Integration¶

Parsing the results of the method¶

The first step in the analysis workflow is parsing and processing the DJU methods' output with scripts/parse_{method}_output.R scripts as follows:

The resulting text output from the DJU methods is parsed and loaded as R data frames
The data frames are pivoted in a longer format to have one junction and one comparison per row

Warning

RMATs, Majiq, and Leafcutter use AS events to test for DJU, so metrics are associated with a group and not the SJ. In Baltica, we split these groups in SJ, and multiple SJ may have the same metric, for example, test statistics.

Note

For unstranded RNA-seq libraries, JunctionSeq output genomic coordinates without the strand information. Therefore, we support the integration by eliminating the strand from the analysis. However, we recommend against generating unstranded RNA-seq libraries in 2021.

Result integration¶

One challenge for the integration of DJU results is that the methods use different genomic coordinate systems. The coordinates system's differences are due to the method implementation: methods can be 0-indexed (BED format) versus 1-indexed (GTF format) or use the exonic versus intronic coordinates to represent the SJ genomic position. To harmonize the different coordiantes systems, we first:

Compute the genomic overlap between introns in the reference annotation (subject) and a set of SJ output from a method (query)
Next, we compute the coordinate offset between subject and query, determine the most frequent difference in start and end coordinates
Finally, apply corrections to the coordinates in the query, and repeat it for each method

Annotating the results¶

We annotate the results with information from genes and transcripts hosting the SJ. For this, we use the de novo transcript annotation at stringtie/merged/merged.combined.gtf.

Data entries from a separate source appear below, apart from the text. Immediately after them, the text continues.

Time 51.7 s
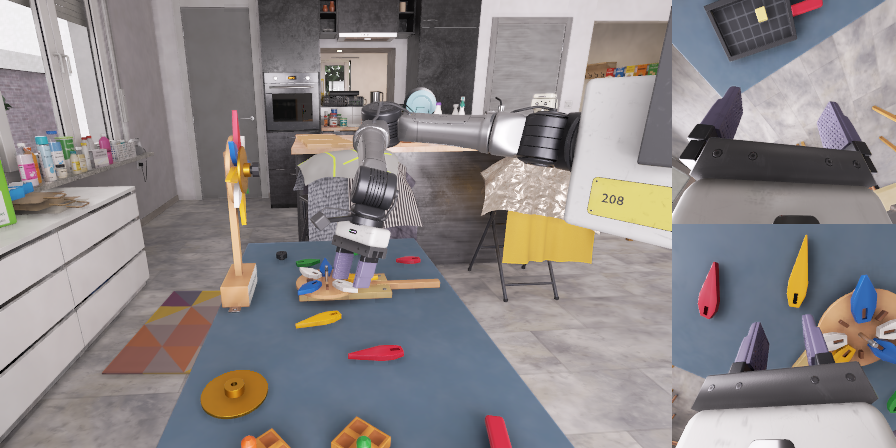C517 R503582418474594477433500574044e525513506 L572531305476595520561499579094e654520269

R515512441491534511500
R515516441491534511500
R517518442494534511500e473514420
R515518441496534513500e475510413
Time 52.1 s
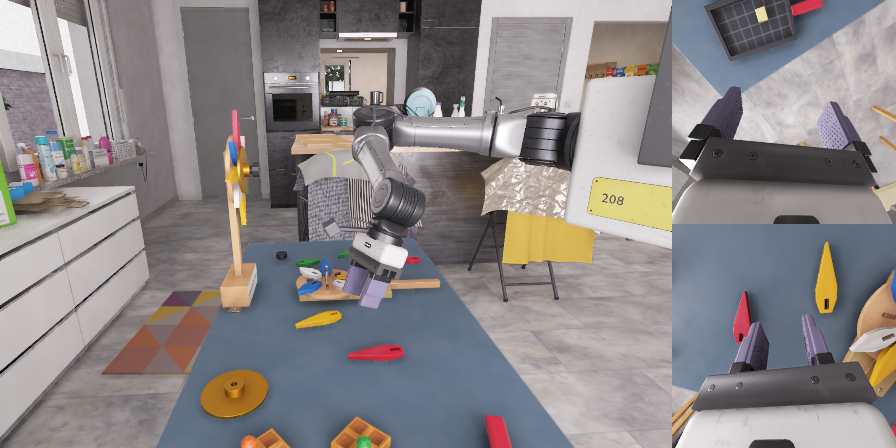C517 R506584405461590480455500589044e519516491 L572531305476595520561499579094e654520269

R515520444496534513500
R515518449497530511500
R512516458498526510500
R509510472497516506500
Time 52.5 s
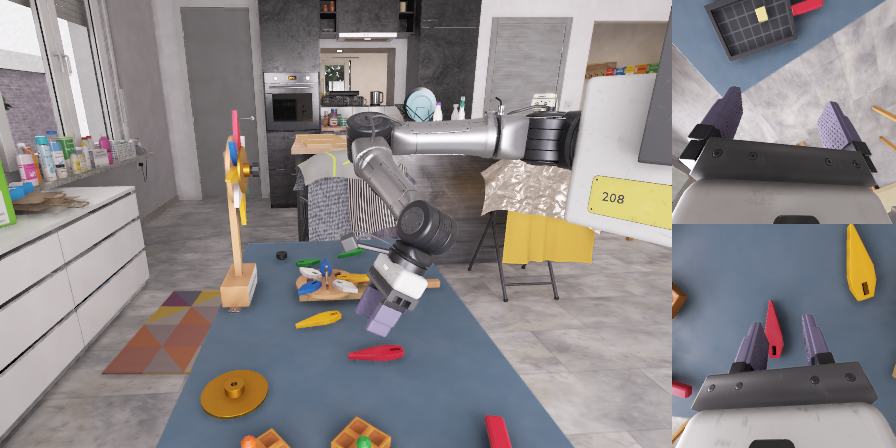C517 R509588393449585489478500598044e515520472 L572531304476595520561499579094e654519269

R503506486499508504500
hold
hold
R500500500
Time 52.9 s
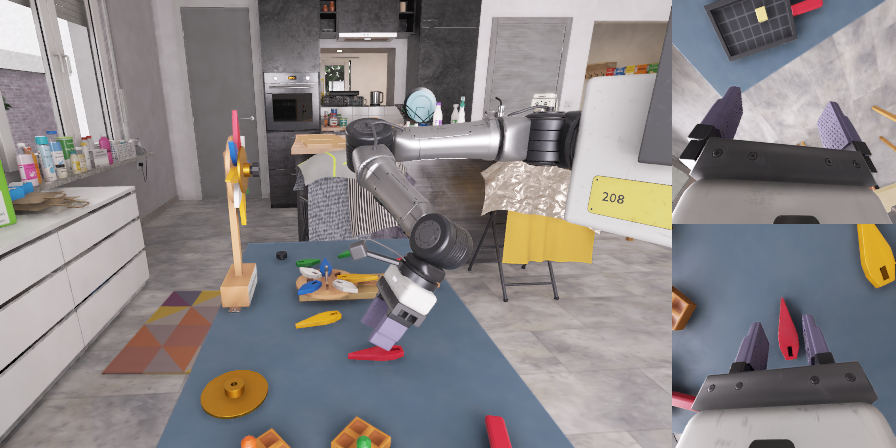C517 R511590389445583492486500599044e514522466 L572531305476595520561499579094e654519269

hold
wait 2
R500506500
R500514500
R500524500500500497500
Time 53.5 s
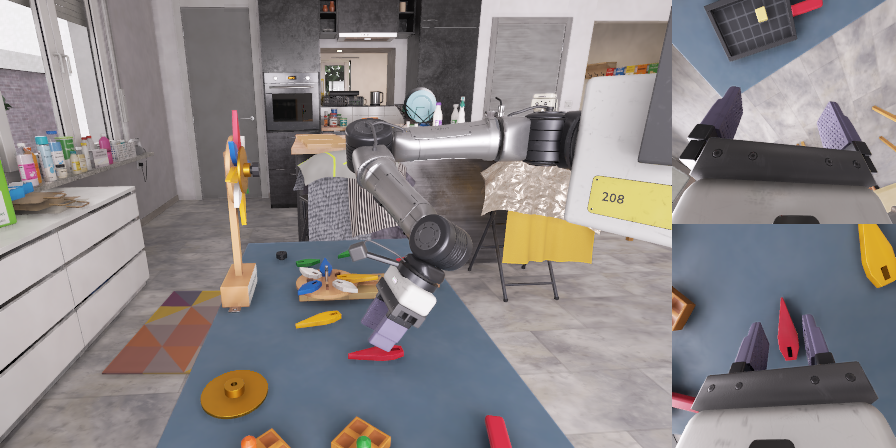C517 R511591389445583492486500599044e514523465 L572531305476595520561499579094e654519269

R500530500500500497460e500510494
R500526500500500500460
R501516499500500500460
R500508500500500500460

Commonly, multiple transcripts share an intron so that a single intron may be annotated with multiple transcripts.

These are the columns assigned after the annotation:

Table 1: Annotation description¶

Column name	Description
comparison	pairwise comparison as `{case}_vs_{control}`
chr	seqname or genomic contig
start	intron start position for the SJ
end	intron end position
strand	RNA strand that encodes that gene
gene	the gene symbol
e2 - e1	acceptor and donor exons number, if in + strand else the inverse
tx_id	transcript identifier from the combined annotation
transcript_name	transcript name
class_code	association between reference transcript and novel transcript (seq fig1 for details)

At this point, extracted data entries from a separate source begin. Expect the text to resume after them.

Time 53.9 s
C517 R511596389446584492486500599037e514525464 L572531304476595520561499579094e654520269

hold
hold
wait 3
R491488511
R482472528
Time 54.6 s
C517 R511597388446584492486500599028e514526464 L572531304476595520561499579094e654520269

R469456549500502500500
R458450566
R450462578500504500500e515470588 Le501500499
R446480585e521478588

Selecting optimal parameters for de novo transcriptome assembly¶

Warning

The section below was obtained in a previous Baltica release, using stringtie v1.2.X, but we don't expect major changes in current version.

We found that the parameters used to obtain the de novo transcriptome are critical for maximum integration between the GTF and the SJ from DJU methods. Fig 1 shows a parameter scan where we vary the group, -j (minimum junction coverage), -c (minimum coverage), and -f (minimum isoform proportion) and compute the number of transcripts that match with SJ called significantly. As expected, the merged annotation and not the group-specific annotation have the highest rate of annotated introns. The crucial result here is the dependency of the -f parameter, which is also associated with an increased number of annotated introns. As we confirmed this behavior in other datasets, we decided to use -c 3 -j 3 -f 0.01 as default values in Baltica. The higher coverage (-c and -j) values counter the potential noise of transcripts with low abundance.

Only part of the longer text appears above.